Come Fiom di Padova condanniamo senza se e senza ma quello che è accaduto la notte fra domenica e lunedì al Campus Kidane di Padova dove, approfittando dell'assenza degli 11 ospiti e dei loro educatori, che in questi giorni sono fuori per una breve vacanza, qualcuno è entrato nella struttura con il preciso intento di far danno e intimidire ragazzi e operatori rompendo le porte, sfasciando il mobilio, rovesciando a terra oggetti, vestiti, cibo, detersivi e bevande e rubando solo due computer e distruggendo la documentazione dei giovani ospiti contenuta in due faldoni.

Nel Campus Kidane di Padova, una delle strutture gestite da don Luca Favarin, presidente della cooperativa Percorso Vita, infatti, vivono giovanissimi stranieri salvati dalla strada e dal racket della droga.

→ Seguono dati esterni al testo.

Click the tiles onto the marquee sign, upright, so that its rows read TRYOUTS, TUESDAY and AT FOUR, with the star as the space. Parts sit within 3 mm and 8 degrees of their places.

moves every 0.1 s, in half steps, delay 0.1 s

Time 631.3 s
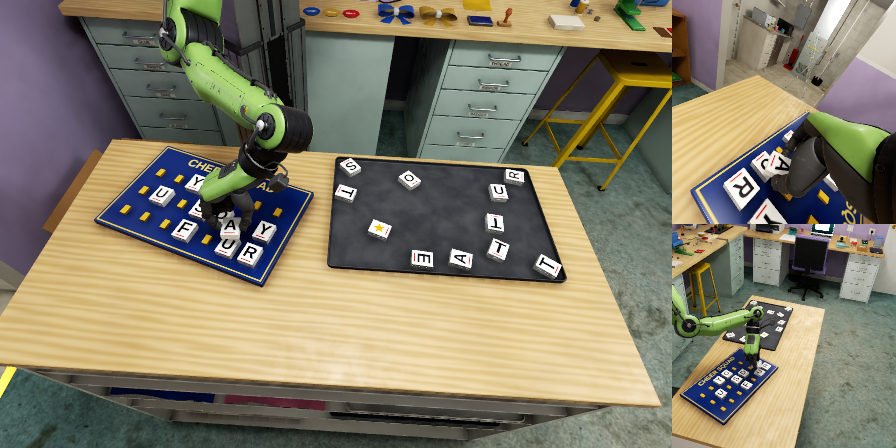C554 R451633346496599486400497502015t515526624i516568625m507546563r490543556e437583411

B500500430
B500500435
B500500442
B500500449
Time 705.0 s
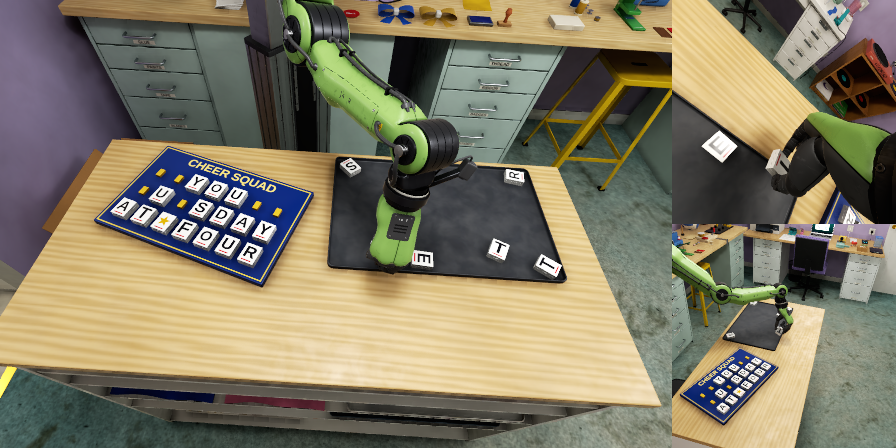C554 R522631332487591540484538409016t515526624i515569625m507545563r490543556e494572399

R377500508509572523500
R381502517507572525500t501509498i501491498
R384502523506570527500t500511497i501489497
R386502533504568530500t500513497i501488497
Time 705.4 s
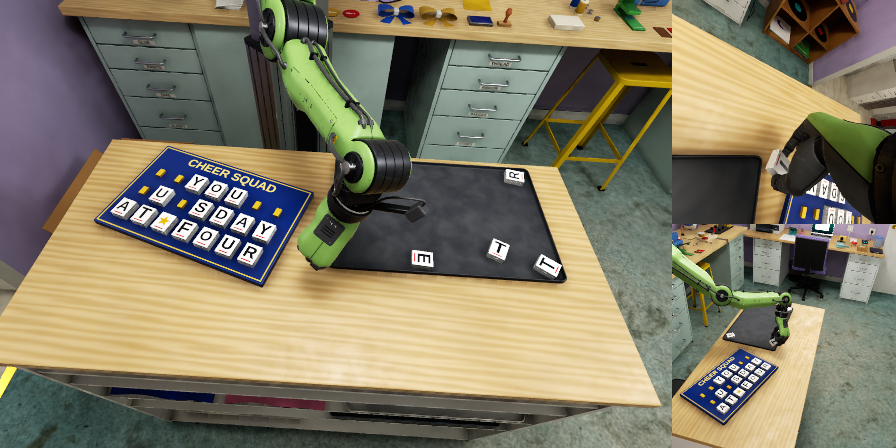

Proprio per questo il primo pensiero è che questa sia un’azione intimidatoria contro questo tipo di realtà che tolgono manodopera a basso costo per furti e spaccio.

“La nostra città è e sarà sempre luogo della cultura, della solidarietà e dell’accoglienza! Padova ha l’unica università italiana medaglia d’oro della resistenza contro il nazifascismo ed è sempre stata in prima linea contro i soprusi vigliacchi. Soprusi contro i quali i metalmeccanici vigilano e vigileranno sempre con ogni mezzo. Chi mette a repentaglio progetti come quello di don Luca Favarin tocca anche la Fiom ed i metalmeccanici. Pe questi motivi siamo pronti, se ci fosse bisogno, ad aiutare i ragazzi nella sistemazione del Campus Kidane. Tutta la nostra solidarietà e il nostro sostegno vanno a don Luca, ai lavoratori della cooperativa Percorso vita e ai migranti che cercano, attraverso questa realtà, di ricostruirsi una vita nel nostro Paese, uscendo dalle persecuzioni, dallo sfruttamento e dalla schiavitù.” Ha dichiarato Loris Scarpa, segretario generale della Fiom di Padova.

La solidarietà della Cgil di Padova a Don Luca Favarin

Raid contro il Campus Kidane di Don Luca Favarin

Cgil Padova: “Solidarietà a Don Luca Favarin e netta condanna del gesto intimidatorio contro la comunità dei minori: necessario fare piena chiarezza su quanto accaduto”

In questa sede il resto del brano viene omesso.